General Mills Offers Slow But Steady Growth
Not many companies can matchGeneral Mills ' ( GIS ) boast: It has paid a dividend without interruption or reduction for 115 years. Now, that's dependability.
It might be one of the best-known companies in the world with ubiquitous brands such as Cheerios, Wheaties, Betty Crocker, Pillsbury and Green Giant.
It all started with Cadwallader C. Washburn, who formed the Minneapolis Milling Co. in 1856 to lease power rights to mill operators. Eventually, he went into the flour business himself, and the company grew from that.

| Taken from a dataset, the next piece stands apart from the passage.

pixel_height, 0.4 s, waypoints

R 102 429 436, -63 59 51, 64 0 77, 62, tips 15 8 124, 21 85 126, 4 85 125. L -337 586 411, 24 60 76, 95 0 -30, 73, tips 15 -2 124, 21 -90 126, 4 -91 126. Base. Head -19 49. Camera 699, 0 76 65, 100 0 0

No one is going to get rich fast on the slow, steady growth General Mills delivers. But from a 2009 low of 23.18, the stock now trades just over 50.

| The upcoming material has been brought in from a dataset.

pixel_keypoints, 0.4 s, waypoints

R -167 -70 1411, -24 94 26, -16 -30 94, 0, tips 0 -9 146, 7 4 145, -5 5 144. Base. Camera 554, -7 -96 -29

The company currently gets more than two-thirds of its sales from the U.S., but has been aggressively growing in international markets. It now serves 100 markets worldwide.
General Mills pays an annual dividend of $1.52 a share, which translates to a 3% yield. The dividend has been growing over the past three to five years at a 12% annual rate as calculated by IBD.
It also has a five-year IBD Earnings Stability Factor of 3 on a 0 to 99 scale, where small numbers correlate to steady earnings growth. The company has enjoyed seven straight years of earnings growth. It has a five-year annualized growth rate of 8% and analysts are expecting 8% growth in both 2014 and 2015.
It has an impressive return on equity of 27% and pretax margins of 14% in 2012. Long-term debt represents 89% of equity. Earnings per share in the most recent quarter rose 6%. Sales were up 8%. Analysts are forecasting 3% EPS growth in the next report.
The stock has a Relative Price Strength Rating of 52, which means it has performed about the same as the S&P 500 over the past year. The stock is working on a saucer-like base.